Они свернули в узкий проход между зданиями надеясь сбить преследователей с толку. Туман здесь был ещё гуще, и они почти на ощупь продвигались вперёд спотыкаясь о мусор. Наконец, стоны начали затихать, и группа остановилась тяжело дыша. Врубель огляделся, его лицо было мрачным.
— Мы не можем так продолжать, — сказал он тихо. — Они нас найдут. Нужно найти укрытие, переждать.
Агнешка прижала Лену к себе, чувствуя, как дрожит её тело.
— Где? — спросила она.
Врубель указал на тёмный силуэт впереди, заброшенное здание, вероятно, склад, двери которого были приоткрыты.
— Туда. Быстро и тихо.
Они двинулись к складу, стараясь не издать ни звука. Внутри было темно и сыро, но это лучше, чем открытая улица. Врубель закрыл дверь, задвинув тяжёлый засов, и группа затаилась в темноте, прислушиваясь к стонам заражённых снаружи. Они были близко, но, кажется, не знали, куда исчезли люди.
Агнешка опустилась на пол, прижимая Лену к себе. Девочка плакала беззвучно, её маленькие плечи тряслись.
— Всё будет хорошо, — прошептала Агнешка, хотя сама в это не верила. — Мы справимся.
Но в её сердце росло отчаяние. Путь был ещё долог. Она посмотрела на Врубеля, который стоял у двери, его лицо было каменным. Он знал, что это только начало, и что впереди их ждут новые испытания. Но сдаваться было нельзя — ради тех, кто ещё жив, ради Лены, ради всех, кто надеялся на спасение.
11:54. Первая встреча.
К полудню туман начал редеть, словно нехотя отступая под слабым напором невидимого света. Перед группой выживших открылись скелетные останки города, кости которого выступали из — под земли, как обугленные рёбра умершего зверя. Они достигли парка, места, где когда-то звучал детский смех, а теперь царила мёртвая тишина. Деревья тянули свои ветви к небу, словно в безмолвной мольбе, а земля под ногами была усеяна не только упавшими сучьями, но и телами: неподвижными, истерзанными, с застывшими в ужасе глазами.

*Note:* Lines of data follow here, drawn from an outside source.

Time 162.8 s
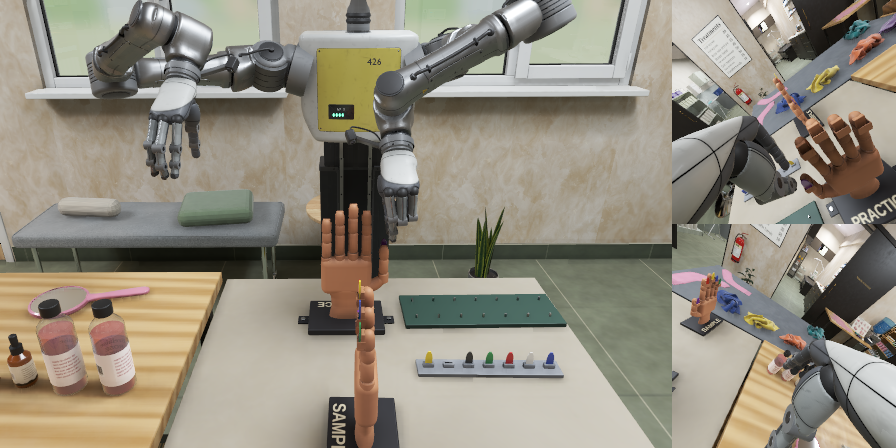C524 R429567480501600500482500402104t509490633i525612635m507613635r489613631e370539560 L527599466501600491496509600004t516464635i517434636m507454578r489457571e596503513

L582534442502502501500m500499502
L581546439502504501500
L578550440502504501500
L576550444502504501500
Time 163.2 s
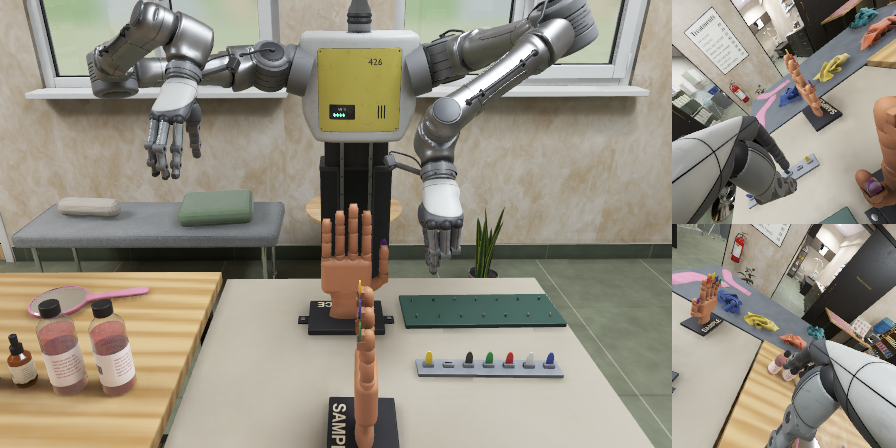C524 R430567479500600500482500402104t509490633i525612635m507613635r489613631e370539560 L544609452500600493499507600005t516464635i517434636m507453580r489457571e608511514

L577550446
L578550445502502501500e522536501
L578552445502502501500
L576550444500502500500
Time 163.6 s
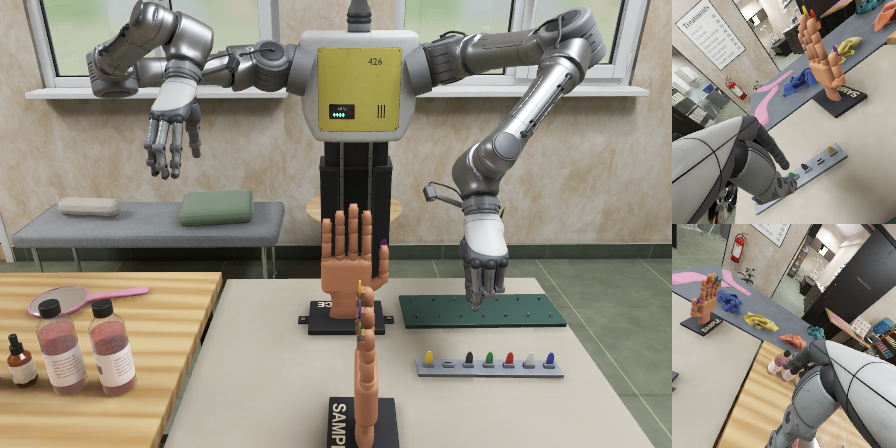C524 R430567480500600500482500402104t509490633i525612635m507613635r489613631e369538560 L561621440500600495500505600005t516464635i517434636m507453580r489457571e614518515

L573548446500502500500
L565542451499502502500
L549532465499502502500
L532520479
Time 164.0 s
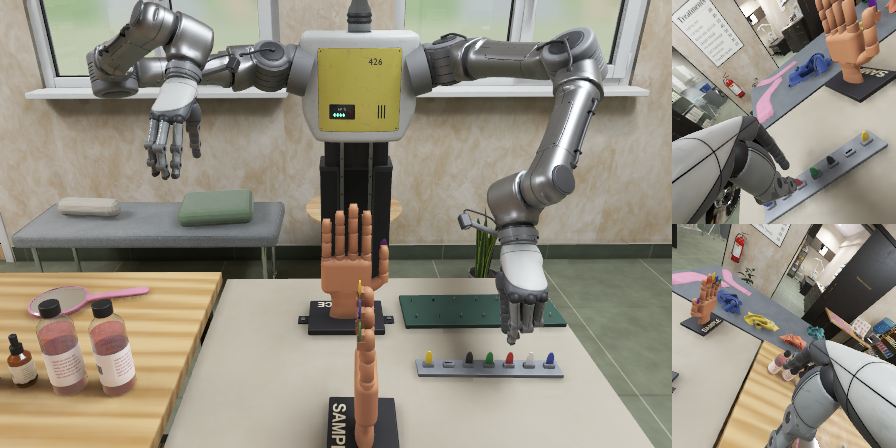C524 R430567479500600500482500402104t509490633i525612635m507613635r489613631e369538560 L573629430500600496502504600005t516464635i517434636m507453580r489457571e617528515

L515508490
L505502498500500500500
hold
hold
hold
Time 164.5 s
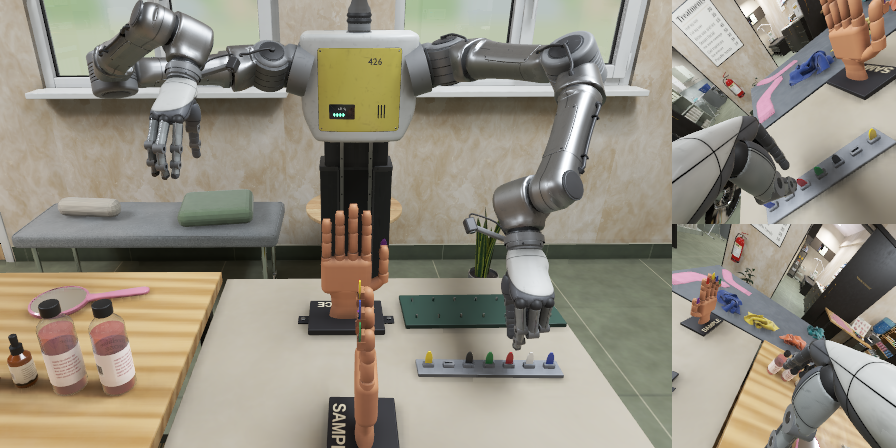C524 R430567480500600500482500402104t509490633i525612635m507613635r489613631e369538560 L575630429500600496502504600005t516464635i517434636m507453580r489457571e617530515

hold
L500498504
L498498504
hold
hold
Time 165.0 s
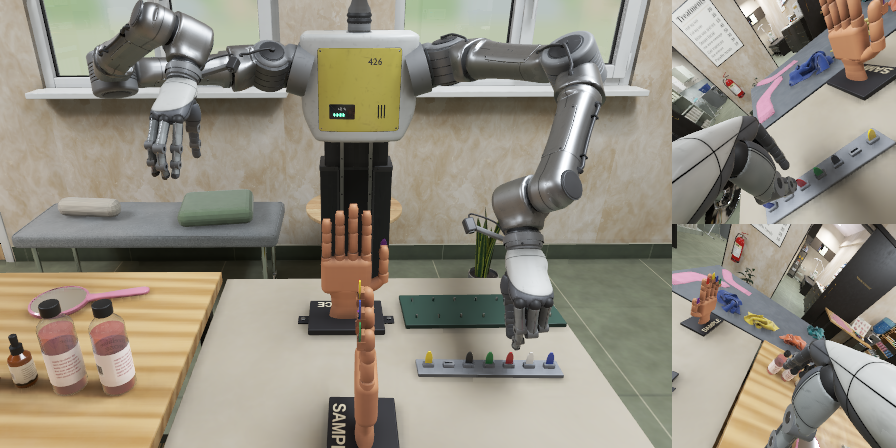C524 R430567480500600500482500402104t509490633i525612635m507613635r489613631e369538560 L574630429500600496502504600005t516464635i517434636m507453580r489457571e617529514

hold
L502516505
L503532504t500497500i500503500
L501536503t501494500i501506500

Врубель поднял руку, подавая знак остановиться. Его голос, хриплый и низкий, прорезал тишину.
— Привал.
Группа опустилась за массивным упавшим деревом, чей ствол был изрешечён следами пуль и покрыт пятнами копоти. Юлия, чья правая нога была обмотана, стиснула зубы, когда Александер, опустился рядом. Кровь медленно сочилась сквозь ткань, оставляя тёмные пятна на земле. Руки Александера, твёрдые и уверенные, несмотря на дрожь от напряжения, начали разматывать повязку. Его пальцы, привыкшие к стерильным операционным, теперь были покрыты грязью, но он не дрогнул. Рядом Агнешка прижимала к себе Лену.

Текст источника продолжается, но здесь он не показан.